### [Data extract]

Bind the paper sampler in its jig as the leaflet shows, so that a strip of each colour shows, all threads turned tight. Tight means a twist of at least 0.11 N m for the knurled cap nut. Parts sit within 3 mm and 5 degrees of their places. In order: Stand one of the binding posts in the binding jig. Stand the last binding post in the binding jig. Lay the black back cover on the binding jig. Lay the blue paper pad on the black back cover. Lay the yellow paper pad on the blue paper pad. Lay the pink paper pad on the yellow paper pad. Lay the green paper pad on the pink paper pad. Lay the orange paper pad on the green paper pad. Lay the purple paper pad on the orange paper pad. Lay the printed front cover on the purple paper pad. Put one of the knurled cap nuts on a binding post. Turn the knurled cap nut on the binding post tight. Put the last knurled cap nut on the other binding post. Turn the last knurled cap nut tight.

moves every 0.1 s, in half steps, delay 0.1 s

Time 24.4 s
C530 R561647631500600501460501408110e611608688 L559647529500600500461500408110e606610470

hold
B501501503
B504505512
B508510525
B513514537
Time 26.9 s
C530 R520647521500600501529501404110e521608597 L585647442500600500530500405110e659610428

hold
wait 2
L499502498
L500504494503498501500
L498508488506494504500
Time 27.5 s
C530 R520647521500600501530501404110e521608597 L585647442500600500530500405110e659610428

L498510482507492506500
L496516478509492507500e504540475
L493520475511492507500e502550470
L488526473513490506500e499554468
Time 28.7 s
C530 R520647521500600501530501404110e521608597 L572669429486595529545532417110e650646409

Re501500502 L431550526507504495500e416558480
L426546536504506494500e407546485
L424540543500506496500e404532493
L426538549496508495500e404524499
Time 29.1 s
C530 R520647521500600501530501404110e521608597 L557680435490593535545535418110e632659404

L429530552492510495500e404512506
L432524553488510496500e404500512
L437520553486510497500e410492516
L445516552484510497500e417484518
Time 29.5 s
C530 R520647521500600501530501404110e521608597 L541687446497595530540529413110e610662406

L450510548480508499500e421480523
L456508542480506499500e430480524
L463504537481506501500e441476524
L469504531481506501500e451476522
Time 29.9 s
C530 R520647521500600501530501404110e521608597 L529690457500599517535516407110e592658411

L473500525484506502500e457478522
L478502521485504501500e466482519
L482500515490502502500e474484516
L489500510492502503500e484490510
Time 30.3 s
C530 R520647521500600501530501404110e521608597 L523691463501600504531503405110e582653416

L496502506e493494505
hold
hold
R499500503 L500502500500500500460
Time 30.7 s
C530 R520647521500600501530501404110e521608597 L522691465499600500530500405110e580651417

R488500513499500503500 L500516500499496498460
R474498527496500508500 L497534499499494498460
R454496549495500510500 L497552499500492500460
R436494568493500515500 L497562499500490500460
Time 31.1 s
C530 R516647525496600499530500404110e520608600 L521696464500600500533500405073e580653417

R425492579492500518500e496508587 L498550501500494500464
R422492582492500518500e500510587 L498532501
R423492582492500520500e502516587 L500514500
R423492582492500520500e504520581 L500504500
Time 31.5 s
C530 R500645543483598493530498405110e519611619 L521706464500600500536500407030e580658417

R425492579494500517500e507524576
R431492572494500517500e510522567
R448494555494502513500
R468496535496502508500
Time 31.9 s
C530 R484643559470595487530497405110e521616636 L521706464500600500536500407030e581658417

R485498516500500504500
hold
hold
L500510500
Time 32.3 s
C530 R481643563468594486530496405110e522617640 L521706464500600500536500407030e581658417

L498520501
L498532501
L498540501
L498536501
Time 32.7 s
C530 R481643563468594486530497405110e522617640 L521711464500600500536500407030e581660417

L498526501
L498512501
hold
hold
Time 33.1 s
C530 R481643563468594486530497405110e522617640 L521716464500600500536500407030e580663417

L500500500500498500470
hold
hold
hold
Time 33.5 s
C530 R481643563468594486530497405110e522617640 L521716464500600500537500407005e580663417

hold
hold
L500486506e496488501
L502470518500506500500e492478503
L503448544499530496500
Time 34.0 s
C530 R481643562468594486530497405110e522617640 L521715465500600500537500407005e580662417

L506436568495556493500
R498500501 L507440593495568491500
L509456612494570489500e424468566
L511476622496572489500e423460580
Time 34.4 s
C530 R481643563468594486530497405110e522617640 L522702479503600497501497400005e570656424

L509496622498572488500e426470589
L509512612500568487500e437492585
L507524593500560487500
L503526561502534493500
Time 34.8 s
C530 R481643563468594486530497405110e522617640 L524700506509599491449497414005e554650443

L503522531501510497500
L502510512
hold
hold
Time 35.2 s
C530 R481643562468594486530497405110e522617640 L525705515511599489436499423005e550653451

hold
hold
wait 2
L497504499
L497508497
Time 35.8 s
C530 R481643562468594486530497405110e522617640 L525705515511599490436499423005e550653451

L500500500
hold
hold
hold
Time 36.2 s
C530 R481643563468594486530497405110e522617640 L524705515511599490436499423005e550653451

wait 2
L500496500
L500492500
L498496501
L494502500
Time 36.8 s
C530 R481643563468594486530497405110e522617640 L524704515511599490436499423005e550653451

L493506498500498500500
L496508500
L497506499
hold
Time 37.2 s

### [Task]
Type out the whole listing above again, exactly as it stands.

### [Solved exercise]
Bind the paper sampler in its jig as the leaflet shows, so that a strip of each colour shows, all threads turned tight. Tight means a twist of at least 0.11 N m for the knurled cap nut. Parts sit within 3 mm and 5 degrees of their places. In order: Stand one of the binding posts in the binding jig. Stand the last binding post in the binding jig. Lay the black back cover on the binding jig. Lay the blue paper pad on the black back cover. Lay the yellow paper pad on the blue paper pad. Lay the pink paper pad on the yellow paper pad. Lay the green paper pad on the pink paper pad. Lay the orange paper pad on the green paper pad. Lay the purple paper pad on the orange paper pad. Lay the printed front cover on the purple paper pad. Put one of the knurled cap nuts on a binding post. Turn the knurled cap nut on the binding post tight. Put the last knurled cap nut on the other binding post. Turn the last knurled cap nut tight.

moves every 0.1 s, in half steps, delay 0.1 s

Time 24.4 s
C530 R561647631500600501460501408110e611608688 L559647529500600500461500408110e606610470

hold
B501501503
B504505512
B508510525
B513514537
Time 26.9 s
C530 R520647521500600501529501404110e521608597 L585647442500600500530500405110e659610428

hold
wait 2
L499502498
L500504494503498501500
L498508488506494504500
Time 27.5 s
C530 R520647521500600501530501404110e521608597 L585647442500600500530500405110e659610428

L498510482507492506500
L496516478509492507500e504540475
L493520475511492507500e502550470
L488526473513490506500e499554468
Time 28.7 s
C530 R520647521500600501530501404110e521608597 L572669429486595529545532417110e650646409

Re501500502 L431550526507504495500e416558480
L426546536504506494500e407546485
L424540543500506496500e404532493
L426538549496508495500e404524499
Time 29.1 s
C530 R520647521500600501530501404110e521608597 L557680435490593535545535418110e632659404

L429530552492510495500e404512506
L432524553488510496500e404500512
L437520553486510497500e410492516
L445516552484510497500e417484518
Time 29.5 s
C530 R520647521500600501530501404110e521608597 L541687446497595530540529413110e610662406

L450510548480508499500e421480523
L456508542480506499500e430480524
L463504537481506501500e441476524
L469504531481506501500e451476522
Time 29.9 s
C530 R520647521500600501530501404110e521608597 L529690457500599517535516407110e592658411

L473500525484506502500e457478522
L478502521485504501500e466482519
L482500515490502502500e474484516
L489500510492502503500e484490510
Time 30.3 s
C530 R520647521500600501530501404110e521608597 L523691463501600504531503405110e582653416

L496502506e493494505
hold
hold
R499500503 L500502500500500500460
Time 30.7 s
C530 R520647521500600501530501404110e521608597 L522691465499600500530500405110e580651417

R488500513499500503500 L500516500499496498460
R474498527496500508500 L497534499499494498460
R454496549495500510500 L497552499500492500460
R436494568493500515500 L497562499500490500460
Time 31.1 s
C530 R516647525496600499530500404110e520608600 L521696464500600500533500405073e580653417

R425492579492500518500e496508587 L498550501500494500464
R422492582492500518500e500510587 L498532501
R423492582492500520500e502516587 L500514500
R423492582492500520500e504520581 L500504500
Time 31.5 s
C530 R500645543483598493530498405110e519611619 L521706464500600500536500407030e580658417

R425492579494500517500e507524576
R431492572494500517500e510522567
R448494555494502513500
R468496535496502508500
Time 31.9 s
C530 R484643559470595487530497405110e521616636 L521706464500600500536500407030e581658417

R485498516500500504500
hold
hold
L500510500
Time 32.3 s
C530 R481643563468594486530496405110e522617640 L521706464500600500536500407030e581658417

L498520501
L498532501
L498540501
L498536501
Time 32.7 s
C530 R481643563468594486530497405110e522617640 L521711464500600500536500407030e581660417

L498526501
L498512501
hold
hold
Time 33.1 s
C530 R481643563468594486530497405110e522617640 L521716464500600500536500407030e580663417

L500500500500498500470
hold
hold
hold
Time 33.5 s
C530 R481643563468594486530497405110e522617640 L521716464500600500537500407005e580663417

hold
hold
L500486506e496488501
L502470518500506500500e492478503
L503448544499530496500
Time 34.0 s
C530 R481643562468594486530497405110e522617640 L521715465500600500537500407005e580662417

L506436568495556493500
R498500501 L507440593495568491500
L509456612494570489500e424468566
L511476622496572489500e423460580
Time 34.4 s
C530 R481643563468594486530497405110e522617640 L522702479503600497501497400005e570656424

L509496622498572488500e426470589
L509512612500568487500e437492585
L507524593500560487500
L503526561502534493500
Time 34.8 s
C530 R481643563468594486530497405110e522617640 L524700506509599491449497414005e554650443

L503522531501510497500
L502510512
hold
hold
Time 35.2 s
C530 R481643562468594486530497405110e522617640 L525705515511599489436499423005e550653451

hold
hold
wait 2
L497504499
L497508497
Time 35.8 s
C530 R481643562468594486530497405110e522617640 L525705515511599490436499423005e550653451

L500500500
hold
hold
hold
Time 36.2 s
C530 R481643563468594486530497405110e522617640 L524705515511599490436499423005e550653451

wait 2
L500496500
L500492500
L498496501
L494502500
Time 36.8 s
C530 R481643563468594486530497405110e522617640 L524704515511599490436499423005e550653451

L493506498500498500500
L496508500
L497506499
hold
Time 37.2 s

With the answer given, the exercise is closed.